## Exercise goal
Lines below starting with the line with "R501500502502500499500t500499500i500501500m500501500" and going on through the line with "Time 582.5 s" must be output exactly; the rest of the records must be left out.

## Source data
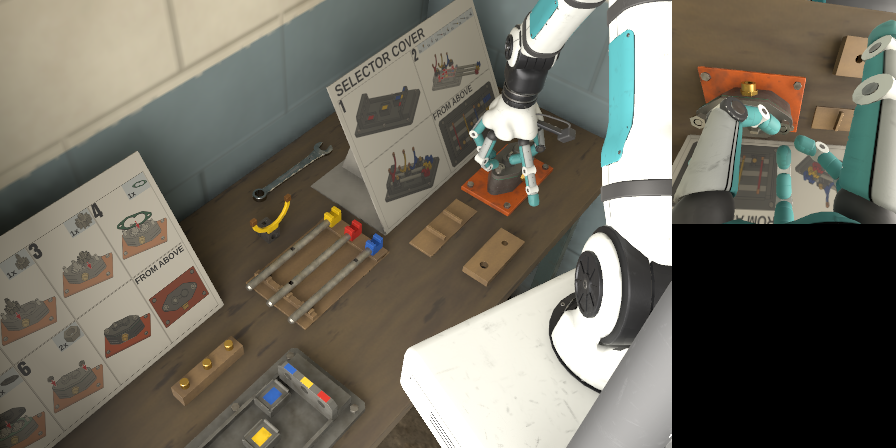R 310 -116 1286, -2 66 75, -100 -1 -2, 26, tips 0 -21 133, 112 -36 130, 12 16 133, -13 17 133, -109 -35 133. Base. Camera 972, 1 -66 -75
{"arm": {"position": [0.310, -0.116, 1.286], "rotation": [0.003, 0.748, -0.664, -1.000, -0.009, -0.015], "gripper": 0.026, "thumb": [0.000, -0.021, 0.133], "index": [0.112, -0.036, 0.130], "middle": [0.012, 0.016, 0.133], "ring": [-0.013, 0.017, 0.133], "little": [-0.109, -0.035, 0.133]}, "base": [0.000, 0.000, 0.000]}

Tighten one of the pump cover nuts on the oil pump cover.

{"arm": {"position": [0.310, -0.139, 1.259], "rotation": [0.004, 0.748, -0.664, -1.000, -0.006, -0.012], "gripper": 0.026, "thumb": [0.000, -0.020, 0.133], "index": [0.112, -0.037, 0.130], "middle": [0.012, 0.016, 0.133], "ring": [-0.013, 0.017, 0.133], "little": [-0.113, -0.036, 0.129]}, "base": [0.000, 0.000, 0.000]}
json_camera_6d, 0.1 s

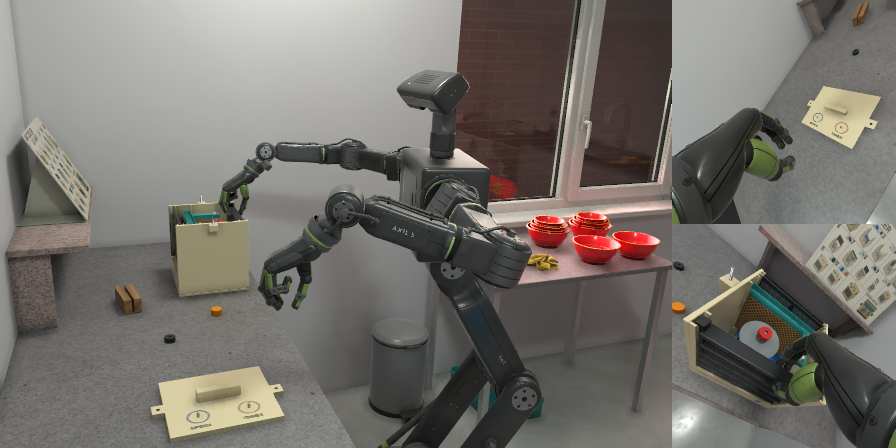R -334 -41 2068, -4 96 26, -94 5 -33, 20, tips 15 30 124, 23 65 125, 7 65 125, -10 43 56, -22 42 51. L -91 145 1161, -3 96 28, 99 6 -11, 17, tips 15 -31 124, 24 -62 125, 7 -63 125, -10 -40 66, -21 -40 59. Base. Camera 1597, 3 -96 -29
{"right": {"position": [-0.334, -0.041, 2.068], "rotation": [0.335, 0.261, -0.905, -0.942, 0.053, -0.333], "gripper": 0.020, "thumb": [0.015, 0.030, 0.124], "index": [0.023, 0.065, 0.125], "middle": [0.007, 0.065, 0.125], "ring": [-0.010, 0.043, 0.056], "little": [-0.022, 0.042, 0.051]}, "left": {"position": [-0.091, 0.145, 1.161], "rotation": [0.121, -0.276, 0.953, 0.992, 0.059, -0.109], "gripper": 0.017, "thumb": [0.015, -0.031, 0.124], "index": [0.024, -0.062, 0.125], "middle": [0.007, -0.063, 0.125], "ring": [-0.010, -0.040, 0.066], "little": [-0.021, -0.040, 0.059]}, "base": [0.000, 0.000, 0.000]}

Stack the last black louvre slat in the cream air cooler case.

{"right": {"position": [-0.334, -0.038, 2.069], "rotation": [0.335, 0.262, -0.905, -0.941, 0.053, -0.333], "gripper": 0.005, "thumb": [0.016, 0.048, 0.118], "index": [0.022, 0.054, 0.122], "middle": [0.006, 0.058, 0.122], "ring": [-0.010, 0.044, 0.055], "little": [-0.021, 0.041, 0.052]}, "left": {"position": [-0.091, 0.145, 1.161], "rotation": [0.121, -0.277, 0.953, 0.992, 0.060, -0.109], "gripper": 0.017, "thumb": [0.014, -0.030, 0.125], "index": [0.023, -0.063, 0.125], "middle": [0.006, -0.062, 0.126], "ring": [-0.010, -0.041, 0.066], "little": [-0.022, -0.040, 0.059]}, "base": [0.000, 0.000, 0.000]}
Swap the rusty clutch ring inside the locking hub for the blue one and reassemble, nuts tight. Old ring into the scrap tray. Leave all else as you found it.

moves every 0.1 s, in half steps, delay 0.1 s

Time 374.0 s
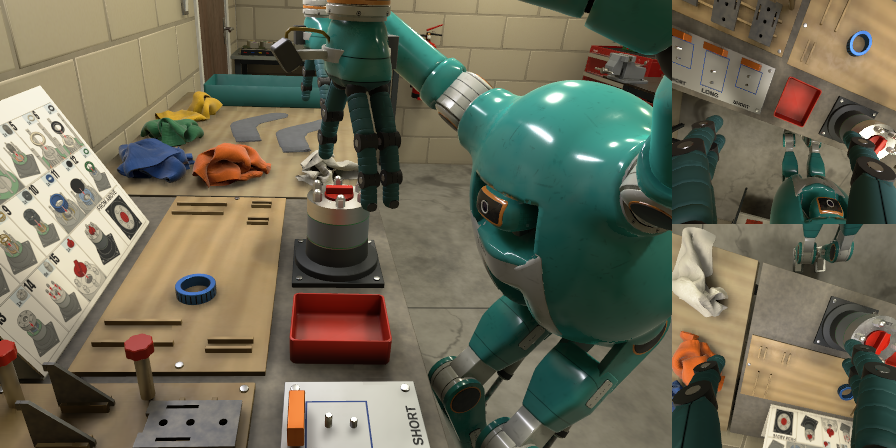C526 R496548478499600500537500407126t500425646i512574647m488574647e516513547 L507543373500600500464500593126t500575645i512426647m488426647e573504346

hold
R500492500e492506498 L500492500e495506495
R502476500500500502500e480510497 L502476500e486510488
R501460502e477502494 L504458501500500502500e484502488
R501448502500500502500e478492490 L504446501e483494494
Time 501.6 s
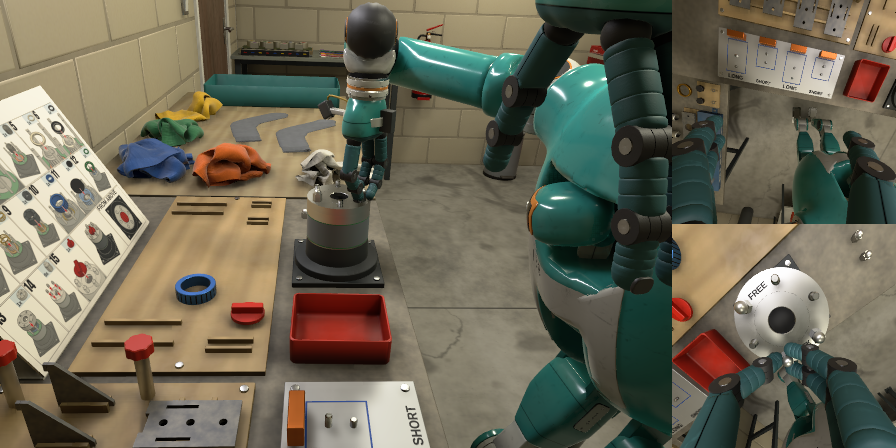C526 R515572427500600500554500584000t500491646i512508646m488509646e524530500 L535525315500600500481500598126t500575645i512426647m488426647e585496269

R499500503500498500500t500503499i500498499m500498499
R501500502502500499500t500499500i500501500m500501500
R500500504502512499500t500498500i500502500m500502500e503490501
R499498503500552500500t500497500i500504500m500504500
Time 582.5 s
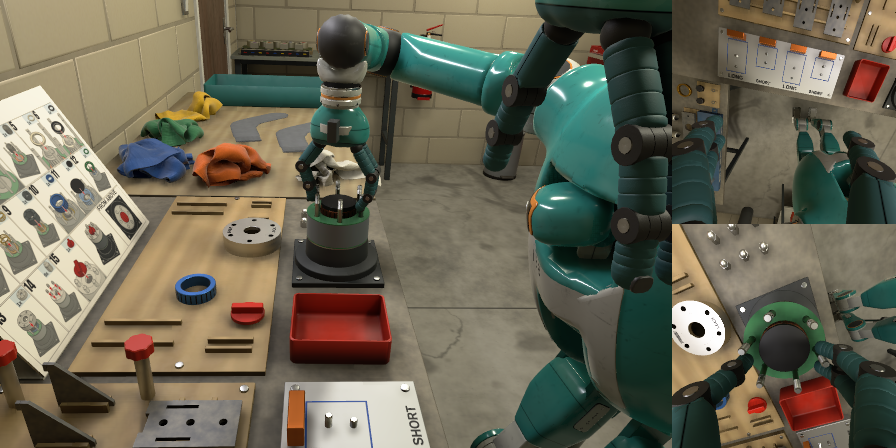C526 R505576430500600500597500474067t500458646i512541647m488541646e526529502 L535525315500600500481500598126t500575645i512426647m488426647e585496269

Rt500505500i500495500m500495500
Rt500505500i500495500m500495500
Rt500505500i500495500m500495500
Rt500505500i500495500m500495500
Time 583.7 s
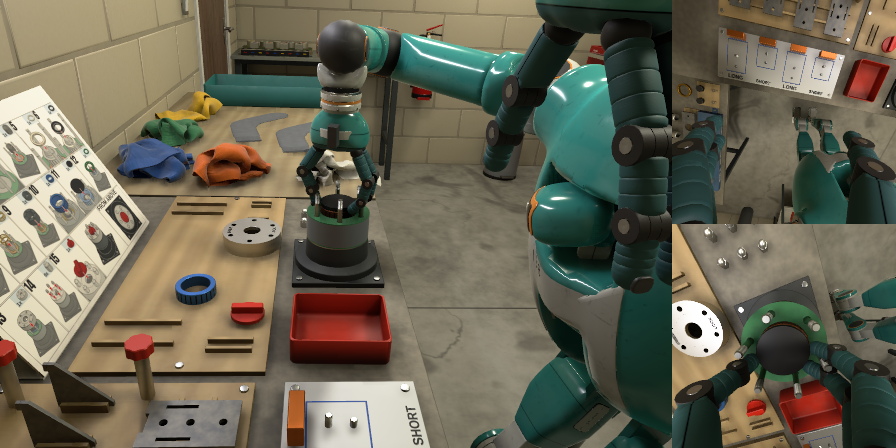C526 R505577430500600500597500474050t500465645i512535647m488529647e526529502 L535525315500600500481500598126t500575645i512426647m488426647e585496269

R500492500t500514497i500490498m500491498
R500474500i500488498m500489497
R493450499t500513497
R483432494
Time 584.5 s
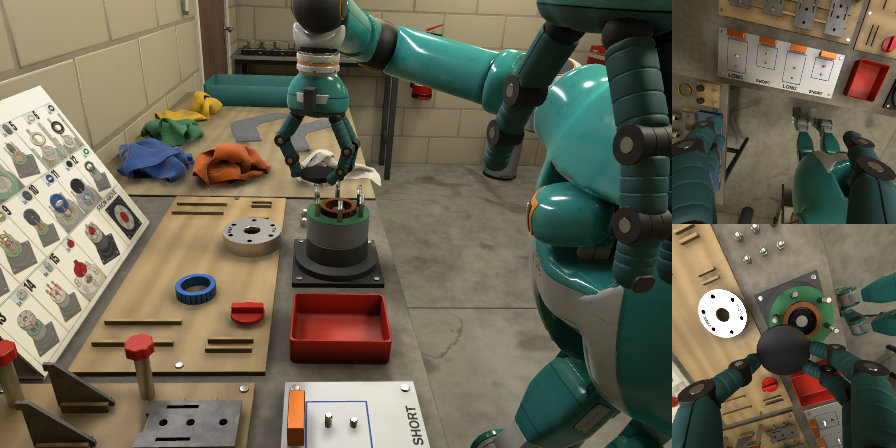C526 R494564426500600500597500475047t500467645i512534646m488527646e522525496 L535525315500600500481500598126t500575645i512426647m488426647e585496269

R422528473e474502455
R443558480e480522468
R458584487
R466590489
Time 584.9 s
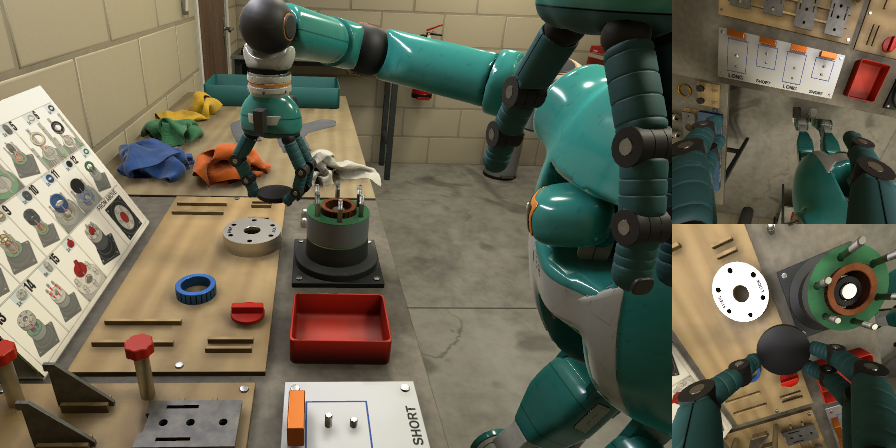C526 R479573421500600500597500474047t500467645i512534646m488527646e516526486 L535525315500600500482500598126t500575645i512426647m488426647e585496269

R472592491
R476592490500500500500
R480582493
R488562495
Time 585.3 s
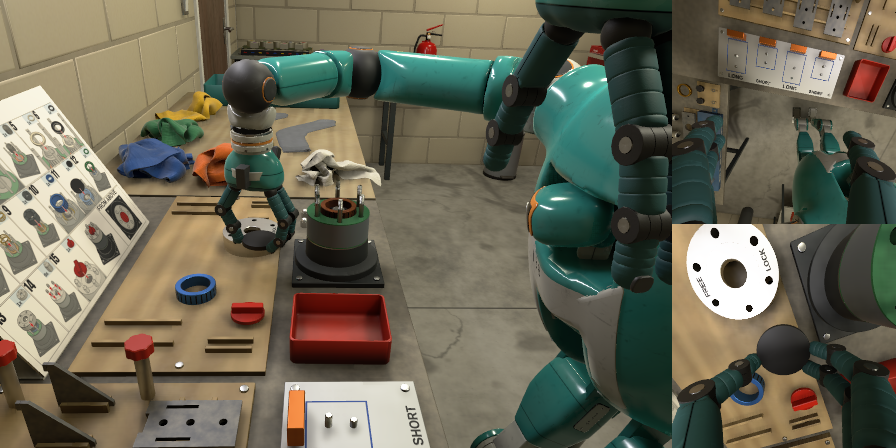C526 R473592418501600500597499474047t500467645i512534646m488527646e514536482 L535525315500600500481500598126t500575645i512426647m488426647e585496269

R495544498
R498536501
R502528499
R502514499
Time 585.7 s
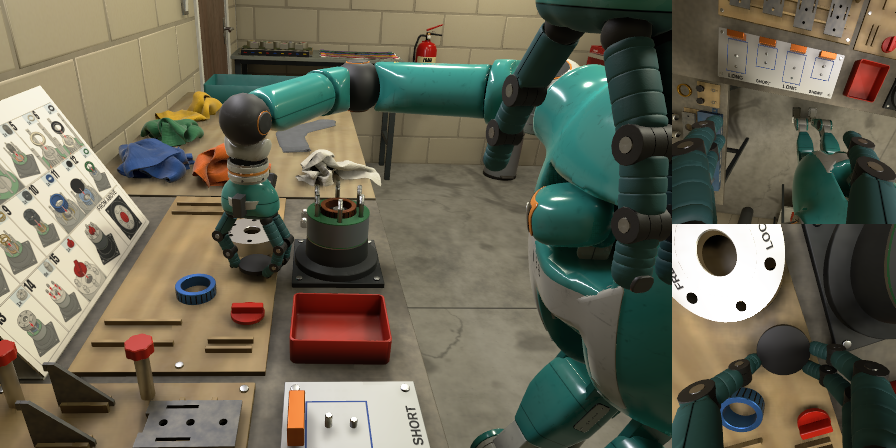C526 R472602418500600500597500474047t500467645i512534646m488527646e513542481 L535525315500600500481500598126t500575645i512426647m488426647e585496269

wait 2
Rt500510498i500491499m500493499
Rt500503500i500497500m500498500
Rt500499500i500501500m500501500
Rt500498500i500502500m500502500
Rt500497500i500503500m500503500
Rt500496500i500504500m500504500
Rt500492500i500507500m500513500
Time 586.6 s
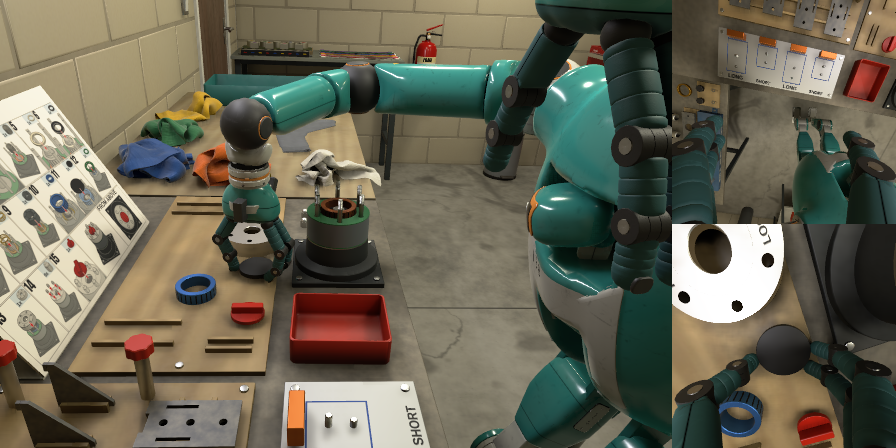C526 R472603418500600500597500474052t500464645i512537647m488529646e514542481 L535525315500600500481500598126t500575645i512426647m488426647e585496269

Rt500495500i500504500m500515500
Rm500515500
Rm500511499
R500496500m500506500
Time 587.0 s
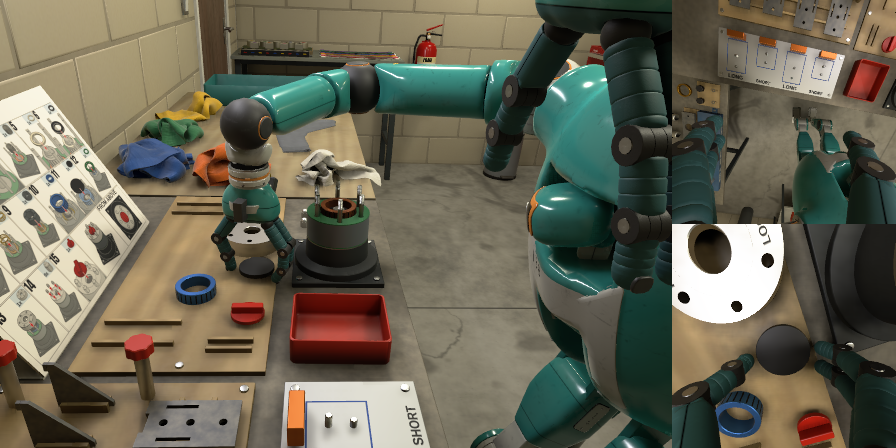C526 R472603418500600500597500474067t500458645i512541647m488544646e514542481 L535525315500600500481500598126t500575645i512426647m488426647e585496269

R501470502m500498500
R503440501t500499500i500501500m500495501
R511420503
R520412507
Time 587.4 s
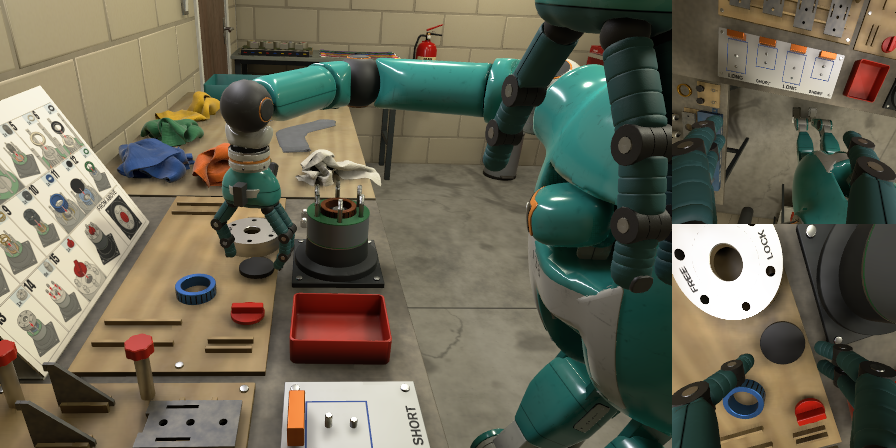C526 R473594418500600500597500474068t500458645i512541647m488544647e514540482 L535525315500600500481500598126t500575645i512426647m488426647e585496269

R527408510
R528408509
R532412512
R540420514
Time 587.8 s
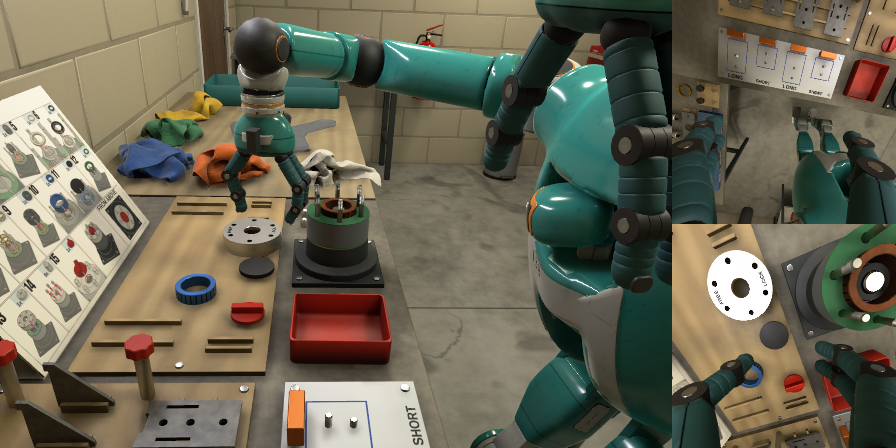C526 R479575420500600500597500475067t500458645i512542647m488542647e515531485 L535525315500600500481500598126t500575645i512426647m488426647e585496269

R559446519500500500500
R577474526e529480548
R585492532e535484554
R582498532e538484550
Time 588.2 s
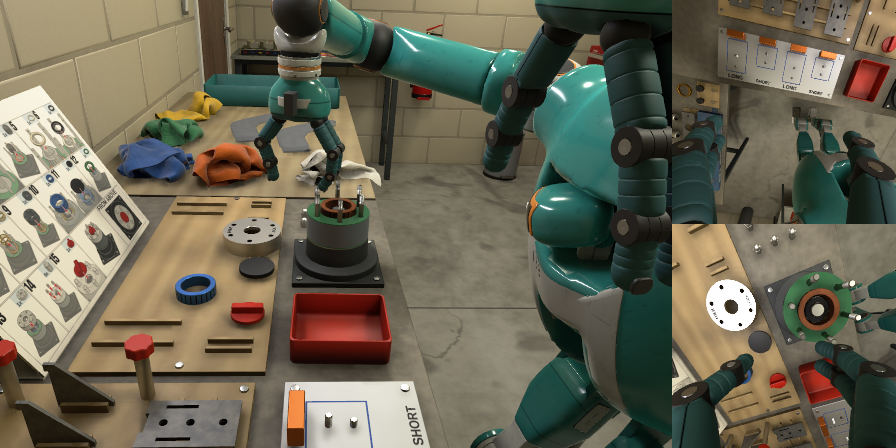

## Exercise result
R501500502502500499500t500499500i500501500m500501500
R500500504502512499500t500498500i500502500m500502500e503490501
R499498503500552500500t500497500i500504500m500504500
Time 582.5 s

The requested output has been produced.